Political candidates use these and other techniques to influence voter behavior. Dehumanizing the opposition with negative labels has become an all too frequent strategy to win votes and consolidate a partisan base that sees the other side as evil, dangerous or incompetent to govern. This is the work of violent rhetoric and it is on the rise together with expressed attitudes about the acceptability of violent behavior. Joe Pierre, writing in the November 6, 2022 online issue of Psychology Today, cites polls showing that the percentage of Americans condoning political violence under certain circumstances increased from 16 percent in 2010 to 23 percent in 2015 and peaked at 34 to 40 percent between 2020 and 2022.

Pierre references the work of Louisiana State University political science professor Nathan Kalmoe and professor Lilliana Mason of the University of Maryland to show the danger of what these researchers call “partisan moral disengagement” or seeing the opposition as “evil, less than human and a serious threat to the nation.” That perception of one’s political opponents shaped by violent political rhetoric together with an “aggressive personality” and “strong identification with a party” are, according to Kalmoe and Mason, the best predictors of actual violence on an individual level.

A more subtle but widespread risk factor for politically motivated violent behavior is the legitimizing effect of major political candidates’ use of prejudiced speech. Daniel Byman, writing in the April 9, 2021 online issue of Brookings, cites studies showing that such prejudiced speech “emboldens audiences to declare their own prejudices and act on them accordingly.” Hateful and prejudiced words from political elites do not create hateful attitudes, but they do give predisposed individuals permission to express and act on hateful attitudes that they previously felt a need to keep hidden.

We like to think that political violence is un-American, but as Matthew Dallek and Robert Dallek remind us in their July 16, 2024 guest essay in the New York Times, four of our 45 presidents have been murdered, and in the 20th century alone, there were at least six serious failed attempts on the lives of presidents and one on a former president. We have the dubious distinction of leading Canada, Japan, Britain, and Germany in assassination attempts on heads of government.

It would not be an exaggeration to say that we live in a culture of violence. Words did not create this culture, but when our leading politicians use violent political rhetoric, they influence predisposed individuals to violent behavior and loosen societal norms to permit the expression and, in some cases, the acting out of hateful attitudes. But psychologists know that if words can hurt, they can also heal. We rely on this simple truth every time we sit down with a patient to listen to their story and respond with words of affirmation and challenge.

If words can influence individuals to change in the therapy room, they can also influence change on the campaign trail. Rachel Kleinfeld, writing in the October 2021 issue of the Journal of Democracy, cited experiments using words from Mr.

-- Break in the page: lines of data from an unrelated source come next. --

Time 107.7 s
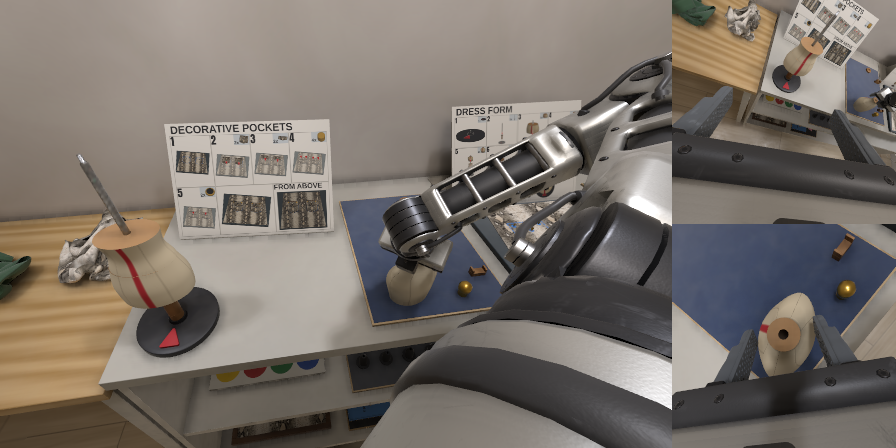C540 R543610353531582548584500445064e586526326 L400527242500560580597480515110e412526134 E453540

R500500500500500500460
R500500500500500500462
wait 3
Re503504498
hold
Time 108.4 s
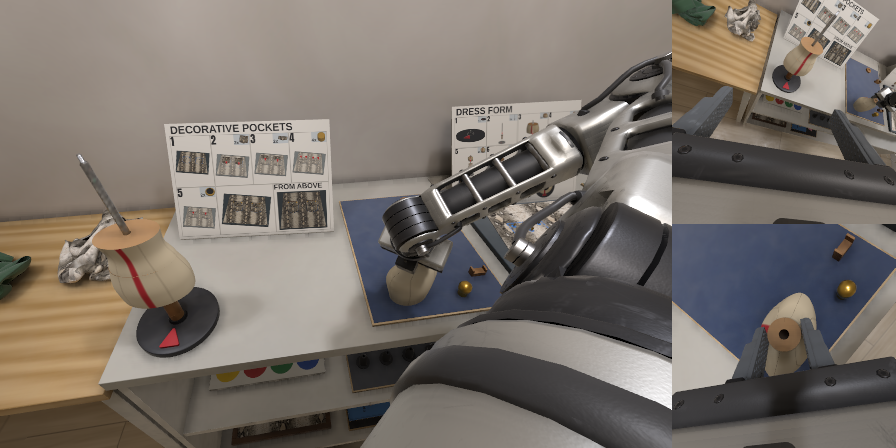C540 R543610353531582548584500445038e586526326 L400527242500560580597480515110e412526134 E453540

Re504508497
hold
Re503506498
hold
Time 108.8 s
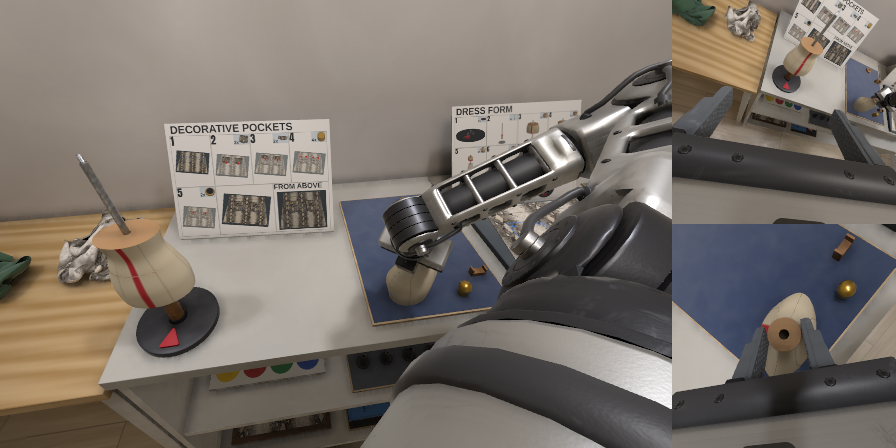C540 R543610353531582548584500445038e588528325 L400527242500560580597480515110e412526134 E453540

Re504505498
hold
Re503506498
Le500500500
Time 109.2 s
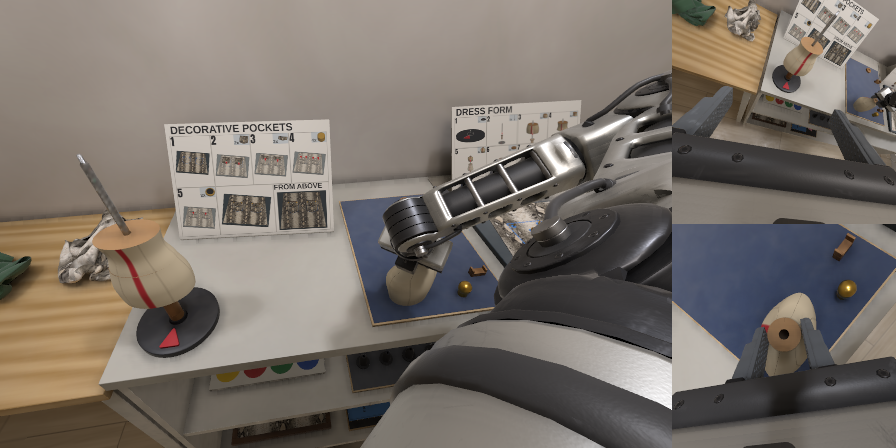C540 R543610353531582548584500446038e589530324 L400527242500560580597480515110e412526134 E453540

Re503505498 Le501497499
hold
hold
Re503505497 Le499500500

Trump and President Biden showing that “leaders’ rhetoric has the power to de-escalate and deter violence if they are willing to speak against their own side.” Not only must leaders speak against their confederates, but they must also set an example and refrain from violent speech of their own. These are important qualifications, and some political observers say that in our current climate, some candidates for office are unlikely to do so.

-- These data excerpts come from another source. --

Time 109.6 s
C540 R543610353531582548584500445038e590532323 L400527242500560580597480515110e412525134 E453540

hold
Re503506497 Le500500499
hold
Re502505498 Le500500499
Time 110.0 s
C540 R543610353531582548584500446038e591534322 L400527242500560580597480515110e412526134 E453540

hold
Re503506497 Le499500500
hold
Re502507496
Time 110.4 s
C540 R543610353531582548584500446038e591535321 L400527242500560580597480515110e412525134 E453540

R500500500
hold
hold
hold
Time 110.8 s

As psychologists, we are well equipped to understand the power of words to hurt or to heal, and when leaders use words as weapons instead of as tools for rational discussion and debate, we understand the danger. Leadership is a matter of influence, and there are few places where the sphere of influence looms larger than on the grand political stage. Yet there is a sense in which we are all leaders, each of us having the power to influence one another by our words and actions and to judge for ourselves the impact of how our would-be leaders use their words. As citizens, we can eschew violence in our own speech and actions, recognize it in the speech and actions of our political candidates and cast our votes for leaders who use their words not to hurt but to persuade, inspire and heal.